Jesus told the next part of the story for people like him. “While he was still far off, his father saw him and was filled with compassion; he put his arms around him and kissed him.” The son starts giving his little speech, but his dad doesn’t even let him finish it. All Dad hears are the words ‘Father’ and ‘son,’ and that was all he had to hear. “Quickly, bring out his best suit—you know the one, we got it for his brother’s wedding—get him a towel, get him cleaned up, get him something to eat! We’re inviting everyone over right away, tonight. This son of mine is alive again. Son, let’s be clear about one thing right now. I don’t care about where you went or what you did. You came back, and that’s all that matters.”

It can be very hard to say, “I repent.” It can be even harder to believe that you’re really forgiven. Real forgiveness can be hard to come by down here. But Jesus is telling these sinners and tax collector something about the heart of his Father. His Father is the one who watches for them while they’re still far off. In fact his Father does more than watch—he runs out into the road, and sends his own son to journey into the far country, to eat with tax collectors and sinners.
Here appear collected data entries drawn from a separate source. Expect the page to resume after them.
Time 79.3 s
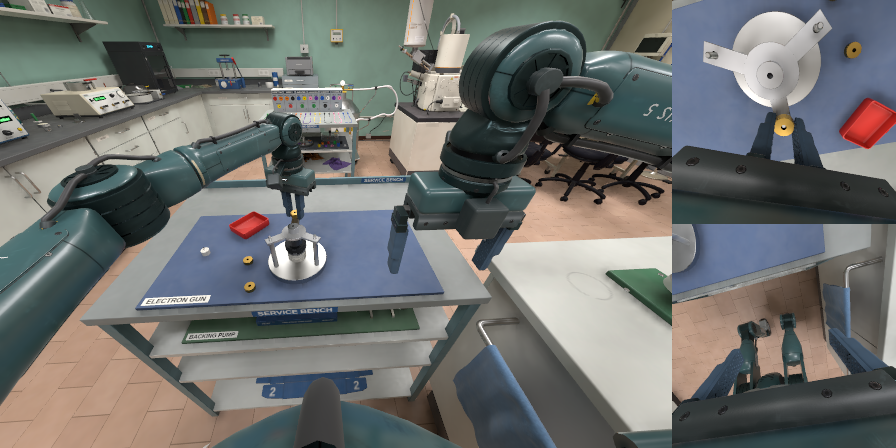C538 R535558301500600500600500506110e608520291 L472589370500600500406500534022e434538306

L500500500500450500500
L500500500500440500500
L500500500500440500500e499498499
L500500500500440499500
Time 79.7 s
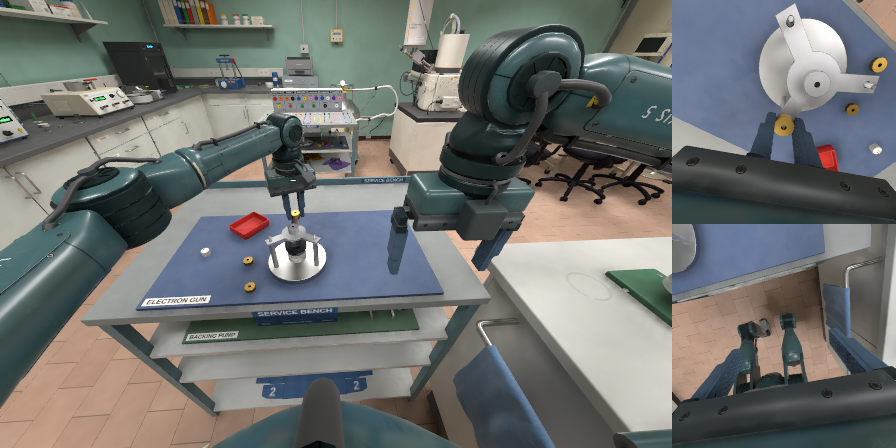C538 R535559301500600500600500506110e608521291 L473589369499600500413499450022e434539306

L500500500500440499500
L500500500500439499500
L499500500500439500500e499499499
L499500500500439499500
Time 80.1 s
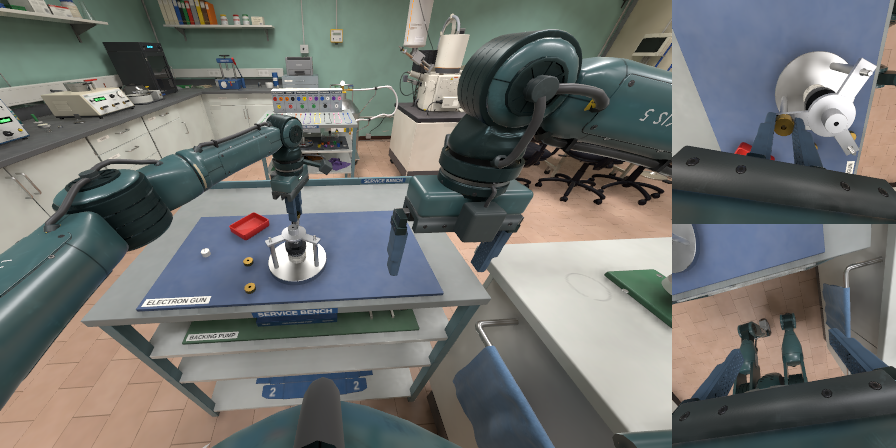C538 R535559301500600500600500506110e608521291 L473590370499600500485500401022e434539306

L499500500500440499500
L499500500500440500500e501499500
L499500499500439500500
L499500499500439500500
St. Paul says that “while we were yet sinners, Christ died for us.” “In Christ,” Paul says, “God was reconciling the world to himself, not counting their trespasses against them.” How could we ever come home again if not for this? We are able to come, not trusting in our own righteousness, but in our Father’s manifold and great mercies.

The next part of the story is for the Pharisees and the scribes, for good church people like us. We tend to forget about this part—we don’t think of it as the parable of the two lost sons, but the one prodigal son—and I have a hunch about why. My hunch is that we church people are an awful lot more likely to be older brothers than prodigal sons, and that we don’t like Jesus telling us that we’re just as lost as our no-account kid brothers out in California who never did anything serious with their lives except work on their suntans and explore Buddhism. We didn’t go to California and get suntans and explore Eastern spirituality. We stayed in St. Louis and went to church. Shouldn’t we get credit for that?

The older brother would agree. His father is being completely unfair, and he’s absolutely furious about it. He heads home after a hard day of work and sees some kind of party. He probably has a hunch about what’s going on—he doesn’t go inside to see for himself, and he doesn’t ask his dad what’s up. He has someone else find out for him. It’s as he thought. There’s no way he’s coming in, not after what his blackguard brother did to the family. His dad, making a fool out of himself, always letting his brother walk all over him—how could he fall for this again? And it’s not fair. He’d worked hard his whole life, and did that count for anything? Apparently not. His father can hear him shouting from outside: Why can’t I get any respect for what I earned?  For what I earned with my own hands? Why can’t I get what I deserve?

Just like he came out to meet his younger son, his father comes out to meet him too. Come inside, come inside where it’s warm, he says. I know you’re angry. But don’t you see what you’re doing? Your brother wound up cold and alone God knows where, and now he’s back—he’s alive again. Try to forgive him, don’t hold on to this—why should you stay out here by yourself, like he was? And all of this about deserve, deserve. You’ve always been this way, ever since you were a little boy. You’ve worked hard, I know that, don’t think I don’t appreciate it. But don’t you know that I’ve already given you everything? All that I have? My own heart? But all you’ve ever wanted is what you deserve. You never let me give you anything. Come inside, my son—all of this is for you too. Amen.